I don’t think that people should adopt the Sami foodways if they’re not living in an arctic environment. They don’t have access to these foods. It would be nice if people could try reindeer, though. That’s a market that supports the Sami people and their husbandry.
Maybe just a curiosity about how to be more resourceful with the resources around you. This is something in most indigenous cultures, not just the Sami, but they use every part of the animal and have various preservation methods to store the meat. For folk getting more interested in hunting or trying to eat meat in a sustainable way, you can glean some insight from that.
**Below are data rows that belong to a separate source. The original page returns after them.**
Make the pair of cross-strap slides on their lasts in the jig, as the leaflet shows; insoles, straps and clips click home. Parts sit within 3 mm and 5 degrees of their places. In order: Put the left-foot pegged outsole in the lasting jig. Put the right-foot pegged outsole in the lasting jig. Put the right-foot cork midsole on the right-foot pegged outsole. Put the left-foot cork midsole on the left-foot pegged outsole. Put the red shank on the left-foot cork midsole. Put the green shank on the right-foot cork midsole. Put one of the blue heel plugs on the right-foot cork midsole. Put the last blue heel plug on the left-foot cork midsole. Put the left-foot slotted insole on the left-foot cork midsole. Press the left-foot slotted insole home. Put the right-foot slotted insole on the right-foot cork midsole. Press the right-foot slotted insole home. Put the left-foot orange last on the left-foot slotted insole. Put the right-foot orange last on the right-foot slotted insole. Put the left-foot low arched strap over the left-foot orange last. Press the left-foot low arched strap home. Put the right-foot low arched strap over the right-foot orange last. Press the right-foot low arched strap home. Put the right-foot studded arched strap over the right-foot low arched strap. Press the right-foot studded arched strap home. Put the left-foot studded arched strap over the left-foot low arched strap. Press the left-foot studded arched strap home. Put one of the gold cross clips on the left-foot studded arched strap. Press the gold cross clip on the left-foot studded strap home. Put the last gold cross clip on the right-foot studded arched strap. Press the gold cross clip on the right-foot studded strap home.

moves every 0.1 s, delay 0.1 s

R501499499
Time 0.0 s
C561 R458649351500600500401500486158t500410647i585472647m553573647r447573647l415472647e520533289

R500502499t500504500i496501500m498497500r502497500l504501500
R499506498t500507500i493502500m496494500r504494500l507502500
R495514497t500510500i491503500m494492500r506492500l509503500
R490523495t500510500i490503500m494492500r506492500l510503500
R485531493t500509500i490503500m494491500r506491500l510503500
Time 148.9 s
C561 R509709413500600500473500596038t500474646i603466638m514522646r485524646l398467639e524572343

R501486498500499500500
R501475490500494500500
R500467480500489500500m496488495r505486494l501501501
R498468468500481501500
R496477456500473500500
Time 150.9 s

But in general I just hope that people become aware of the Sami, because in my experience people just don’t know that they exist and they’re not aware of the pressures facing them.
Is there anything else you want us to know about your work?
The Sami culture, like a lot of arctic cultures around the world, is being threatened. Change is affecting the way that the water melts and how the reindeer migrate and how many calves drown when they’re passing these big streams. Hydroelectric development is a big thing affecting their lands. Property ownership structures make it difficult for them to assert land rights.
Something that my teacher impressed upon me is that they need help and they need the world to be more aware of them. They need the Swedish and Norwegian governments to allow them to continue practicing their sovereignty.
Do you think they’ll be able to survive all of those pressures culturally?
Yeah, I think the Sami culture is a really strong one. It’s rooted in this activity of reindeer herding which, as far as I’ve experienced, people practice really strongly. Perhaps [even] more strongly than, say, 30-40 years go. I think there’s been a bit of an ethno-political renaissance.
So I think the Sami culture’s going to continue to be strong. And that is nice for people like my teacher, who is a big champion of their foods and language.